I was reminded of Trump the day after the election of a new far-right president in Brazil and many of the headlines read along the lines of ‘We will resist’: anti-Bolsonaro protesters vow to defend Brazil’s freedoms.
Of course they would have to do this thing, but the fact of the matter remains: Jair Bolsonaro won the election. People voted for him. And elected him.
So it is in Italy. And Austria. And at least a half-dozen other countries.
And, of course, it has also happened in the United States of America. Also is the operative word.
What is happening now in the US is not an anomaly. It is not happening in isolation. It has happened in an election in which people who support Trump’s agenda voted for Trump. They willingly and happily, and as you may read below, joyfully elected a new CEO of America.
Trump would not have been elected without his supporters any more than Bolsonaro. Or any of the other ever-increasing number of right-wing ‘politicians.’
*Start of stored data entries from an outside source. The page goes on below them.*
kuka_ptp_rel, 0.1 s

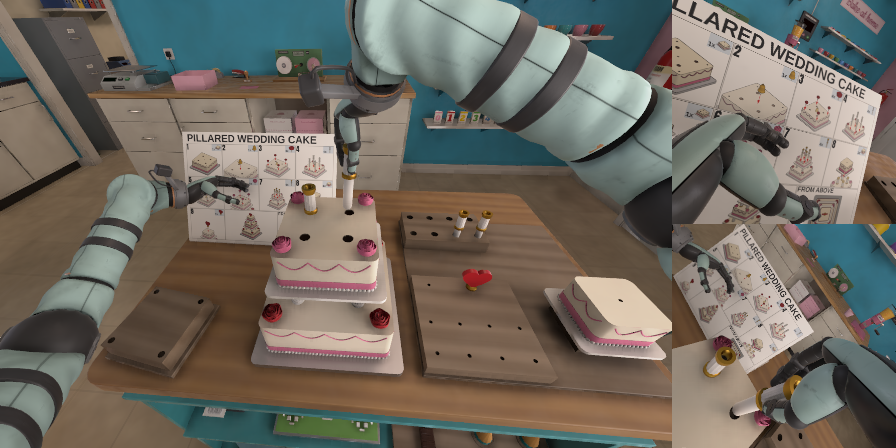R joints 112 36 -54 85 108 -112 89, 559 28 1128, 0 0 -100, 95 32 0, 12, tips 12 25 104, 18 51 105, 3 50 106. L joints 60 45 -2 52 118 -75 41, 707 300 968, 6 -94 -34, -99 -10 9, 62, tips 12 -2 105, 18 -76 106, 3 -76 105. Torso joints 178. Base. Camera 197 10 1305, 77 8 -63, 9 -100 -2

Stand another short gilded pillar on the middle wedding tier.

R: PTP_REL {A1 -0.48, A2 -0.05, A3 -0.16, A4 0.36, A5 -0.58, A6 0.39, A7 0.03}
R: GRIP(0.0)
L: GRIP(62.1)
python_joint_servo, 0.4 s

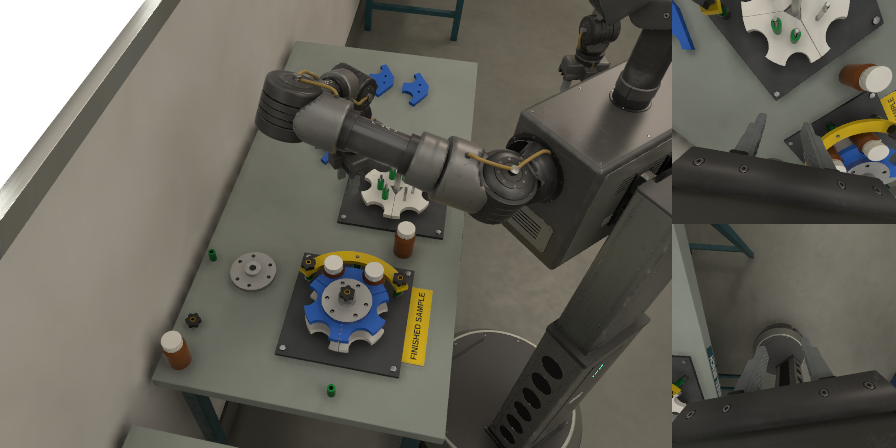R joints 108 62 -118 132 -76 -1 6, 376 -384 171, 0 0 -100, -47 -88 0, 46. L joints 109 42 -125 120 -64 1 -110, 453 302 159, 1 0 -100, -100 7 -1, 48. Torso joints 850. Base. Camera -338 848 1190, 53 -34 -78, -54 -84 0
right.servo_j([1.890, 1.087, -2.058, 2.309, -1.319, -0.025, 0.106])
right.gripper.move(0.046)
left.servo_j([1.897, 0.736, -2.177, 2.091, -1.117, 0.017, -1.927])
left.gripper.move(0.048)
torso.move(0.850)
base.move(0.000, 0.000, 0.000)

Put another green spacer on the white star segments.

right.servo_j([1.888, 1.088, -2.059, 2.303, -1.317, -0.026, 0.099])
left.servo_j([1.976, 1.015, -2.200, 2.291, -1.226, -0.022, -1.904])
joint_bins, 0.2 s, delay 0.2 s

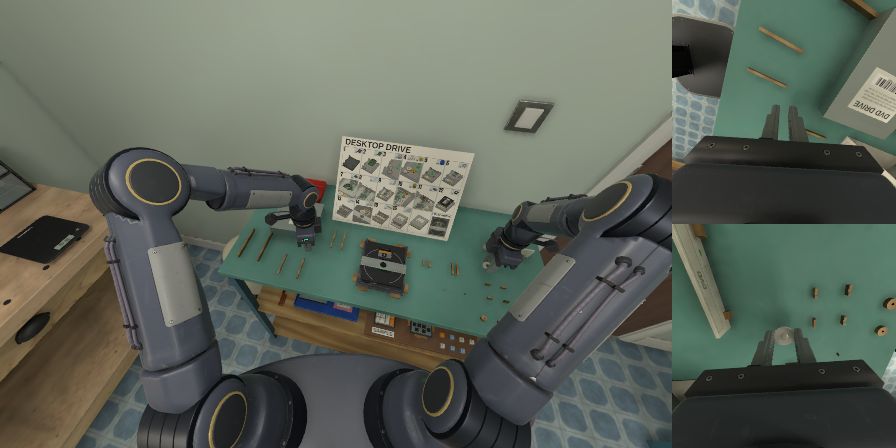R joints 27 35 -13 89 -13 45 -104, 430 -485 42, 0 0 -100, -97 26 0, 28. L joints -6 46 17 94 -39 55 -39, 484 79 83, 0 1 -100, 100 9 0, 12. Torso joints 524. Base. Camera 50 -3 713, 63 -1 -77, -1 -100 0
Brazil’s Bolsonaro Completes a U.S. Sweep of South America: Other than Venezuela — and only for as long as Maduro holds on — the continent is now U.S.-friendly.
Will the world-wide tide to the right continue?
We don’t know yet. We are waiting to see if the corporations can finally find a way to truly profit from climate change or the military suppliers increase their obscene profits even more or if the Dow manages to rebound in 2019 or the full scope of poverty inflicted on Iran plays out or the of the economic war against China, Russia, Venezuela…
We are, in short, waiting for the CEO of America to decide what it will take to make American Corporations Great Again (ACGA).
Read the full Guardian article: Feel the love, feel the hate – my week in the cauldron of Trump’s wild rallies
01 November 2018 | Ed Pilkington | The Guardian
“There is no understanding Donald Trump without understanding his rallies.
They are the crucible of the Trump revolution, the laboratory where he turns his alternative reality into a potion to be sold to his followers. It is at his rallies that his radical reimagining of the US constitution takes shape: not “We the people”, but “We my people”.
As America reels from a gunman killing 11 Jewish worshippers in a Pittsburgh synagogue; pipe bombs being sent to 14 of the US presidents’ leading opponents, and Trump declaring himself a nationalist and sending thousands of troops to the US border to assail unarmed asylum-seekers; the most powerful person on earth continues to rely on his rallies as seething cauldrons of passion.
And that’s not all. Trump is using them as a test run for his 2020 bid for re-election.
Which is why I have criss-crossed the country, from Montana and Wisconsin in the north to Texas in the south, Arizona in the west to North Carolina in the east, to observe the president delivering his message to his people.
Five rallies, eight days. At each, we explore a different emotion that Trump evokes to arouse his people’s devotion, in search of the source of his appeal.